Smithsonian 2.0

For the next two days (Friday-Saturday, 23-24 January 2009) I’ll be at the Smithsonian 2.0 meeting in Washington, D.C. From the description:

Smithsonian 2.0 is a two-day interactive gathering exploring how the Smithsonian can better and more effectively reach the younger generation (teenage through college students) with its collections, materials, and expertise through the web and web/new media-based interactive strategies. The focus is on SI resources—and how to make them accessible, engaging, useful, and valuable to the younger generation who will largely experience them digitally. The gathering brings over 30 active creative people—digerati—from the web/digital/new media world to the Smithsonian. Chosen because of their engagement of large audiences, including youth, and the thoughtfulness and educational consequences of their work, they will join 30 Smithsonian staff at the forefront of efforts to digitally expand the Institution’s reach and impact.

Together the group will explore the Smithsonian’s current work through discussions, electronic and actual visits behind the scenes with collections and staff. The gathering will generate an initial, but informed vision of what the new, digital Smithsonian—”Smithsonian 2.0″—might look like in the years ahead. The results of the gathering will be integrated into the Smithsonian’s Strategic Planning process and forthcoming National Campaign.

Unfortunately the meeting is closed to the public, but I will try to provide a live feed of some of what’s going on via Twitter (follow me @dancohen, where I’ll also be gathering questions and comments), and I’ll blog my standard wrap-up afterwards.

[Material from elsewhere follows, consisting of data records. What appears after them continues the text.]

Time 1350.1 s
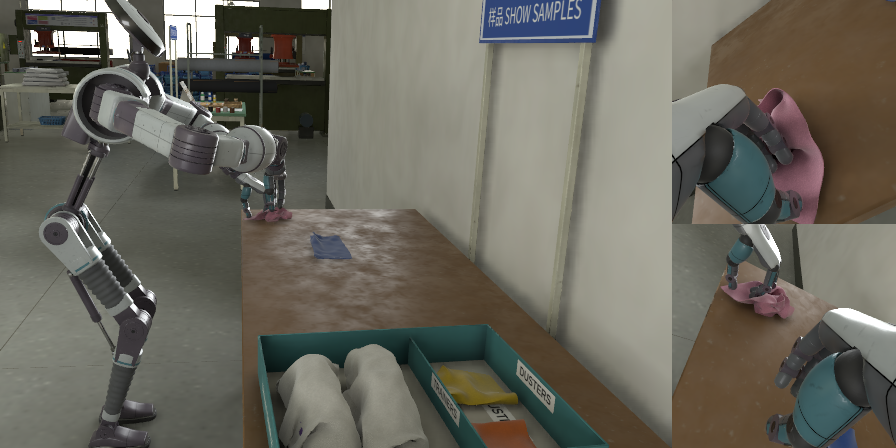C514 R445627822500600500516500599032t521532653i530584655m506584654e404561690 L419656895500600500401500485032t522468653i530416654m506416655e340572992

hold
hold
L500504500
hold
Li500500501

For the record, a month ago I asked my very helpful followers on Twitter to envision what Smithsonian 2.0 would emphasize. The top five answers:

  • Mobile. The Smithsonian needs to think beyond the desktop/laptop computer and onto the mobile platforms that are becoming central to online interaction.
  • High-Density, Image-Focused Design. When I asked which websites the Smithsonian should emulate, a lot of respondents mentioned sites like Etsy and technologies like Seadragon, which pack a lot of images onto the page (without seeming overstuffed) in a way that encourages browsing and exploration.
  • Back-end Standardization. Not as sexy as the first two, but many responses mentioned that the first two can only be enabled by standardizing and making interoperable (and web serviceable) all of the many (often creaky) legacy databases that the Smithsonian undoubtedly runs.
  • APIs. Don’t think that the Smithsonian can do it all. Provide application programming interfaces to those databases so that others can reuse, remix, and reenvision the riches of the Smithsonian.
  • Social Media. Make it easy to share and connect Smithsonian holdings with social media like Twitter and Facebook.

Comments

Sheila Brennan says:

Please ask about the possibilities of offering more free wifi hotspots around the museums. The Kogod courtyard at SAAM and NPG is a great example of how to make it work. But, if anyone wants to experiment with mobile content, having wifi available will encourage folks to use their Androids and iPhones–or allow them to more easily program Touch’s that they pass out to visitors.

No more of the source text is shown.